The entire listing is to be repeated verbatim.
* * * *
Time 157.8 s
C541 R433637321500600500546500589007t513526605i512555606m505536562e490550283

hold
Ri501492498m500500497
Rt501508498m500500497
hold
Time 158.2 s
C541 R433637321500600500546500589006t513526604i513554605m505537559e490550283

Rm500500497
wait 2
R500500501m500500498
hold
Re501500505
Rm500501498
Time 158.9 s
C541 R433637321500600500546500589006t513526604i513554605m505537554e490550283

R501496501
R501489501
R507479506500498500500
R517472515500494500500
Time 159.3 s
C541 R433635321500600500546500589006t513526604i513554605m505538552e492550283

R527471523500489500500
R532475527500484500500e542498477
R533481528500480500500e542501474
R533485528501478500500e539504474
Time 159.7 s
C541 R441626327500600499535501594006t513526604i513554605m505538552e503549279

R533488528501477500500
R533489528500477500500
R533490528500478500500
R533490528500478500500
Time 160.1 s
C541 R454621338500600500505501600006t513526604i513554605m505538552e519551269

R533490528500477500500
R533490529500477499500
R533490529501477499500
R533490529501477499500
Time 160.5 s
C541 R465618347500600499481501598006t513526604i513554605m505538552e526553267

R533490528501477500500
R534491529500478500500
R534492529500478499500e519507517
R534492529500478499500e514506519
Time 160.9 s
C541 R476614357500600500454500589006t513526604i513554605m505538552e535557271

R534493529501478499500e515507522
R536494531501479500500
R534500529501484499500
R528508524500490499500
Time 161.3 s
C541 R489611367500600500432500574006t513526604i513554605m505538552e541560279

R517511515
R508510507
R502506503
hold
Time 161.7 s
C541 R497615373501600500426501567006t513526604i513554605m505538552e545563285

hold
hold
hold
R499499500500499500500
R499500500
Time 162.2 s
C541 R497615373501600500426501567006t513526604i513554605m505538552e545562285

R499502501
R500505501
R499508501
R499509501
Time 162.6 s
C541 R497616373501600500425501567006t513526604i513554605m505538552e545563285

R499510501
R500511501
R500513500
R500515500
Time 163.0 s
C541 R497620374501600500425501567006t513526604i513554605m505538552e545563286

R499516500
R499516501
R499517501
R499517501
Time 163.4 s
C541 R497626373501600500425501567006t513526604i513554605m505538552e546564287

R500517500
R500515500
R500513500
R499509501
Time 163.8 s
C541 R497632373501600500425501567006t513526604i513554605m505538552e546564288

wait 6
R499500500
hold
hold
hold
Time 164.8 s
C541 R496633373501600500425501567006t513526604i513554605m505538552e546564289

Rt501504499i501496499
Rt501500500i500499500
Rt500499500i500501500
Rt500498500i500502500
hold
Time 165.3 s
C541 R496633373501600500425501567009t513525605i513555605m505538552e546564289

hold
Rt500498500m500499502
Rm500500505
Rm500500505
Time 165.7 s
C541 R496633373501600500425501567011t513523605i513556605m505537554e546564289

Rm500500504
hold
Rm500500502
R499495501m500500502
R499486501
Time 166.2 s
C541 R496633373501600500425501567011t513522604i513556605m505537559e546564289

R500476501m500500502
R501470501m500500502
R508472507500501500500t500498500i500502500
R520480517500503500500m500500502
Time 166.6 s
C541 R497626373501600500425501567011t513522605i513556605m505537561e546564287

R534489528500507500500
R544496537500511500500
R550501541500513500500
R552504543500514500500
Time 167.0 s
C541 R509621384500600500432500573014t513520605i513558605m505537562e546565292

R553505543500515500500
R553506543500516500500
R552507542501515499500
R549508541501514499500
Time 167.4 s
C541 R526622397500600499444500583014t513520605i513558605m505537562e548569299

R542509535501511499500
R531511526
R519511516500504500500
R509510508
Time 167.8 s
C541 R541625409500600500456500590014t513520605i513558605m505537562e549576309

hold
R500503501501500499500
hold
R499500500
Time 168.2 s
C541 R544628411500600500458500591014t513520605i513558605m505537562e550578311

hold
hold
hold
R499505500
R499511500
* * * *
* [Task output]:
Time 157.8 s
C541 R433637321500600500546500589007t513526605i512555606m505536562e490550283

hold
Ri501492498m500500497
Rt501508498m500500497
hold
Time 158.2 s
C541 R433637321500600500546500589006t513526604i513554605m505537559e490550283

Rm500500497
wait 2
R500500501m500500498
hold
Re501500505
Rm500501498
Time 158.9 s
C541 R433637321500600500546500589006t513526604i513554605m505537554e490550283

R501496501
R501489501
R507479506500498500500
R517472515500494500500
Time 159.3 s
C541 R433635321500600500546500589006t513526604i513554605m505538552e492550283

R527471523500489500500
R532475527500484500500e542498477
R533481528500480500500e542501474
R533485528501478500500e539504474
Time 159.7 s
C541 R441626327500600499535501594006t513526604i513554605m505538552e503549279

R533488528501477500500
R533489528500477500500
R533490528500478500500
R533490528500478500500
Time 160.1 s
C541 R454621338500600500505501600006t513526604i513554605m505538552e519551269

R533490528500477500500
R533490529500477499500
R533490529501477499500
R533490529501477499500
Time 160.5 s
C541 R465618347500600499481501598006t513526604i513554605m505538552e526553267

R533490528501477500500
R534491529500478500500
R534492529500478499500e519507517
R534492529500478499500e514506519
Time 160.9 s
C541 R476614357500600500454500589006t513526604i513554605m505538552e535557271

R534493529501478499500e515507522
R536494531501479500500
R534500529501484499500
R528508524500490499500
Time 161.3 s
C541 R489611367500600500432500574006t513526604i513554605m505538552e541560279

R517511515
R508510507
R502506503
hold
Time 161.7 s
C541 R497615373501600500426501567006t513526604i513554605m505538552e545563285

hold
hold
hold
R499499500500499500500
R499500500
Time 162.2 s
C541 R497615373501600500426501567006t513526604i513554605m505538552e545562285

R499502501
R500505501
R499508501
R499509501
Time 162.6 s
C541 R497616373501600500425501567006t513526604i513554605m505538552e545563285

R499510501
R500511501
R500513500
R500515500
Time 163.0 s
C541 R497620374501600500425501567006t513526604i513554605m505538552e545563286

R499516500
R499516501
R499517501
R499517501
Time 163.4 s
C541 R497626373501600500425501567006t513526604i513554605m505538552e546564287

R500517500
R500515500
R500513500
R499509501
Time 163.8 s
C541 R497632373501600500425501567006t513526604i513554605m505538552e546564288

wait 6
R499500500
hold
hold
hold
Time 164.8 s
C541 R496633373501600500425501567006t513526604i513554605m505538552e546564289

Rt501504499i501496499
Rt501500500i500499500
Rt500499500i500501500
Rt500498500i500502500
hold
Time 165.3 s
C541 R496633373501600500425501567009t513525605i513555605m505538552e546564289

hold
Rt500498500m500499502
Rm500500505
Rm500500505
Time 165.7 s
C541 R496633373501600500425501567011t513523605i513556605m505537554e546564289

Rm500500504
hold
Rm500500502
R499495501m500500502
R499486501
Time 166.2 s
C541 R496633373501600500425501567011t513522604i513556605m505537559e546564289

R500476501m500500502
R501470501m500500502
R508472507500501500500t500498500i500502500
R520480517500503500500m500500502
Time 166.6 s
C541 R497626373501600500425501567011t513522605i513556605m505537561e546564287

R534489528500507500500
R544496537500511500500
R550501541500513500500
R552504543500514500500
Time 167.0 s
C541 R509621384500600500432500573014t513520605i513558605m505537562e546565292

R553505543500515500500
R553506543500516500500
R552507542501515499500
R549508541501514499500
Time 167.4 s
C541 R526622397500600499444500583014t513520605i513558605m505537562e548569299

R542509535501511499500
R531511526
R519511516500504500500
R509510508
Time 167.8 s
C541 R541625409500600500456500590014t513520605i513558605m505537562e549576309

hold
R500503501501500499500
hold
R499500500
Time 168.2 s
C541 R544628411500600500458500591014t513520605i513558605m505537562e550578311

hold
hold
hold
R499505500
R499511500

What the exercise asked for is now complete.